Straight after the operation, he says:

‘I could actually see better out of that eye than I had before the operation. I don't have any problems with this eye. Any problems I do have are extremely minimal, it's a million times better than what I had before now.’

Two years later, Newman is back at Auckland Hospital with and corneal transplant hoping to restore the site in his other eye too.

Eye surgeon David Pendergrast:

‘The job of the cornea essentially is to focus the light as it enters the front of the eye and from there, the light moves back through the pupil of the eye through the lens of the eye and eventually, it reaches the retina.

The cause of Newman’s condition is keratoconus a disease in which the cornea of the eye becomes progressively scarred and distorted. It's actually the leading reason for doing corneal transplants in New Zealand.

It usually strikes people during their teenage years or when they're young people with young families or they're active in the workforce. Contact lenses may help in the early stages of the disease, but the only long-term solution is surgery.

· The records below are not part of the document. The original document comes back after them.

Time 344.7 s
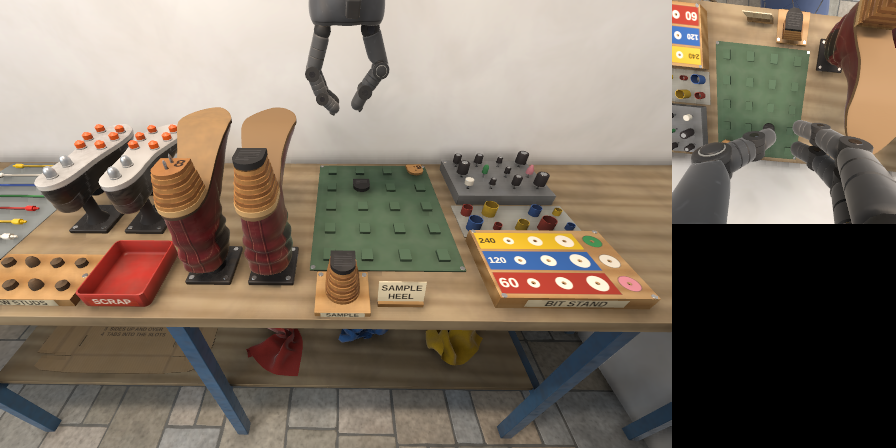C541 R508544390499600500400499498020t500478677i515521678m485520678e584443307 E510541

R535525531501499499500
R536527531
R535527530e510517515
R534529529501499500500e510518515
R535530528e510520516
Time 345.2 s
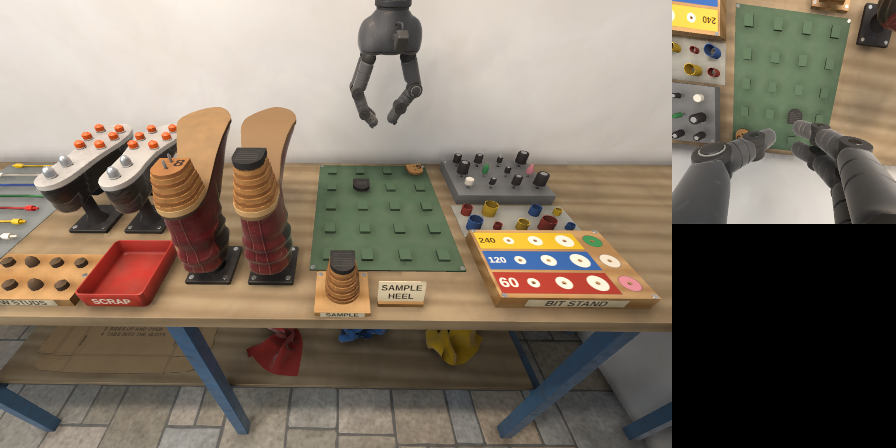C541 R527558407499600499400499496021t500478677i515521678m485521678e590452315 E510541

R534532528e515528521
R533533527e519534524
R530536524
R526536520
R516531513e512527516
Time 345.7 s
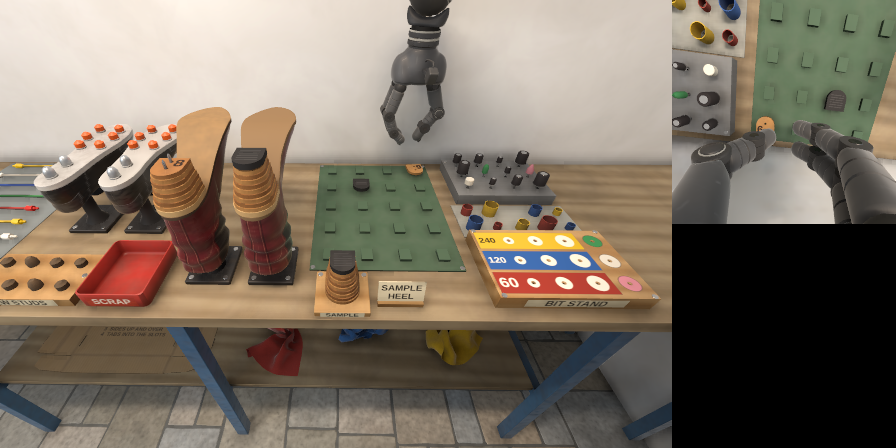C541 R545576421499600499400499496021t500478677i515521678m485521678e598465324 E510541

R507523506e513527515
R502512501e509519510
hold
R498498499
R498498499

In a corneal transplant, the centre of the damaged cornea is removed and replaced with a healthy cornea from an organ donor. The donor cornea to be used for Newman's transplant operation will come from the New Zealand National Eye Bank.’

Two weeks after Newman’s operation, he's back at work:

‘There's a bit of pain while the swelling came down and it recovered. I could see something out of it virtually straight away, but it took about a week for things to clear up a little. It means in a year's time when the stitches come out, I'll be able to use both eyes and I'll have full eyesight which I haven't had for years. It is brilliant.’